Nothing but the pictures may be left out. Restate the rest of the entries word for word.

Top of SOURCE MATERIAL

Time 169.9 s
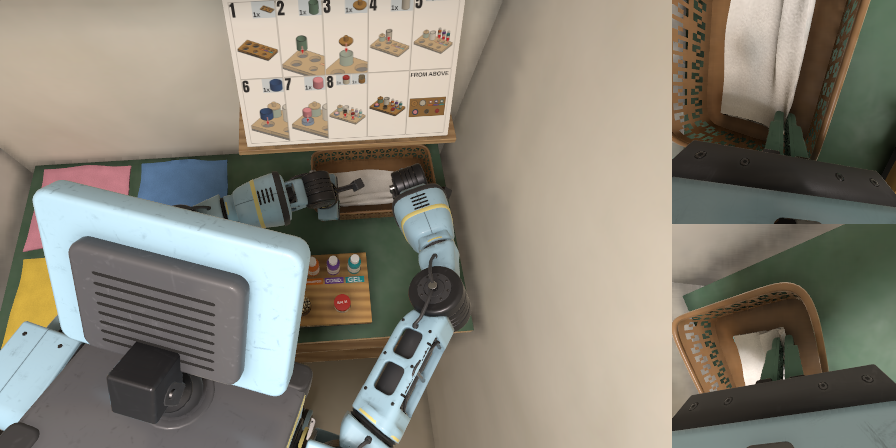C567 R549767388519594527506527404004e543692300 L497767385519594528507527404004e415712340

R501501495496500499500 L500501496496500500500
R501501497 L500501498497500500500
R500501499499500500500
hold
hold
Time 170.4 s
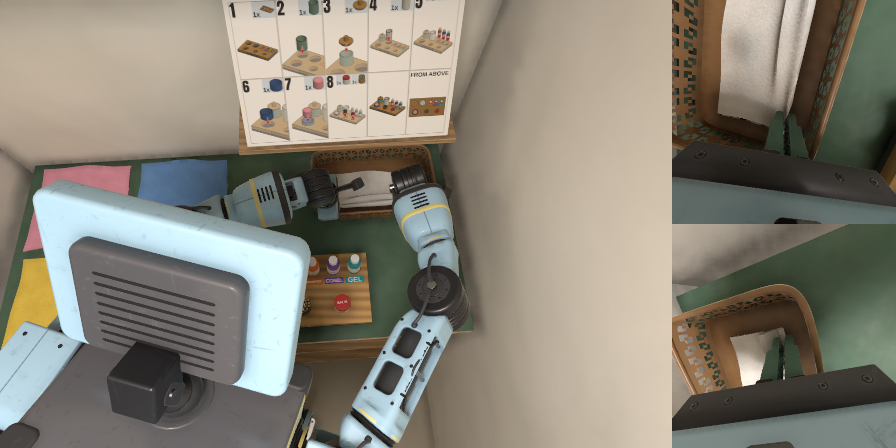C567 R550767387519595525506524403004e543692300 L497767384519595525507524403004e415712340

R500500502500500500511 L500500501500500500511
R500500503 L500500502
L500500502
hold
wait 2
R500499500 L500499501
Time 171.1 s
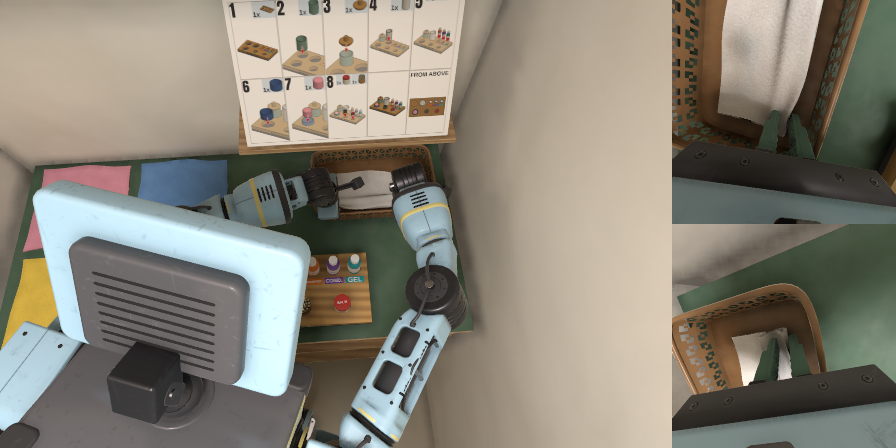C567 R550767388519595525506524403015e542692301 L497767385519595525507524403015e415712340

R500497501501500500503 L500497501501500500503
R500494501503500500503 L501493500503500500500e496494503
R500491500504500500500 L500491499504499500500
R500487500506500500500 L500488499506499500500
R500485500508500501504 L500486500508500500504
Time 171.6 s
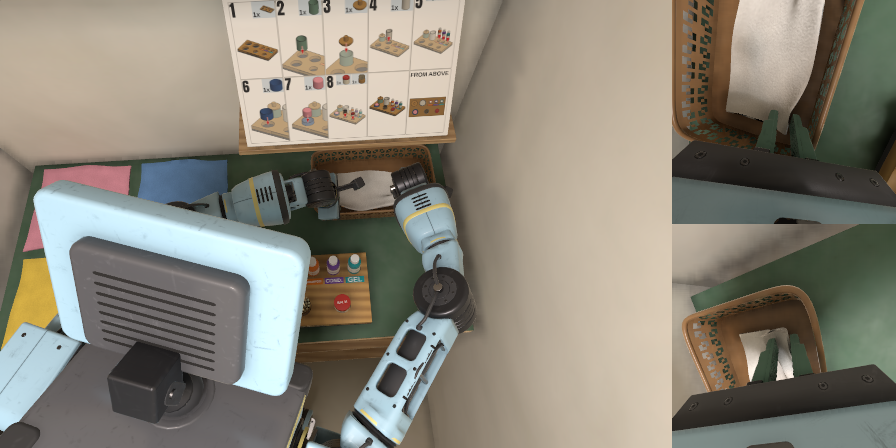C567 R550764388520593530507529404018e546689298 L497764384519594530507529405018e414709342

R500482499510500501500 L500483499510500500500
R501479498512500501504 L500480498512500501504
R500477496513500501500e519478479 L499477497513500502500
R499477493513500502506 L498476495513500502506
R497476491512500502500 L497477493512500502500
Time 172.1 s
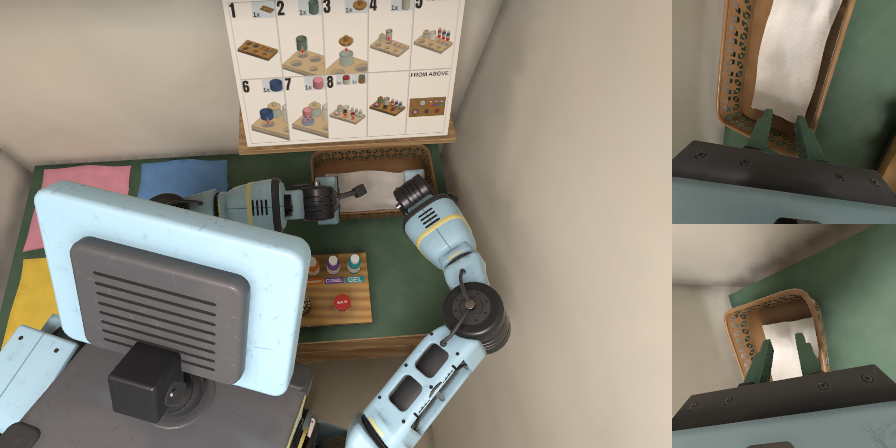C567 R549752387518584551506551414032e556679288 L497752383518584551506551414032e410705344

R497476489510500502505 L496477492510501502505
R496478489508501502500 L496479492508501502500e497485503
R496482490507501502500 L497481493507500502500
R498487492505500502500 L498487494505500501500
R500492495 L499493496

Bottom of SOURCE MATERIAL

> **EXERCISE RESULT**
Time 169.9 s
C567 R549767388519594527506527404004e543692300 L497767385519594528507527404004e415712340

R501501495496500499500 L500501496496500500500
R501501497 L500501498497500500500
R500501499499500500500
hold
hold
Time 170.4 s
C567 R550767387519595525506524403004e543692300 L497767384519595525507524403004e415712340

R500500502500500500511 L500500501500500500511
R500500503 L500500502
L500500502
hold
wait 2
R500499500 L500499501
Time 171.1 s
C567 R550767388519595525506524403015e542692301 L497767385519595525507524403015e415712340

R500497501501500500503 L500497501501500500503
R500494501503500500503 L501493500503500500500e496494503
R500491500504500500500 L500491499504499500500
R500487500506500500500 L500488499506499500500
R500485500508500501504 L500486500508500500504
Time 171.6 s
C567 R550764388520593530507529404018e546689298 L497764384519594530507529405018e414709342

R500482499510500501500 L500483499510500500500
R501479498512500501504 L500480498512500501504
R500477496513500501500e519478479 L499477497513500502500
R499477493513500502506 L498476495513500502506
R497476491512500502500 L497477493512500502500
Time 172.1 s
C567 R549752387518584551506551414032e556679288 L497752383518584551506551414032e410705344

R497476489510500502505 L496477492510501502505
R496478489508501502500 L496479492508501502500e497485503
R496482490507501502500 L497481493507500502500
R498487492505500502500 L498487494505500501500
R500492495 L499493496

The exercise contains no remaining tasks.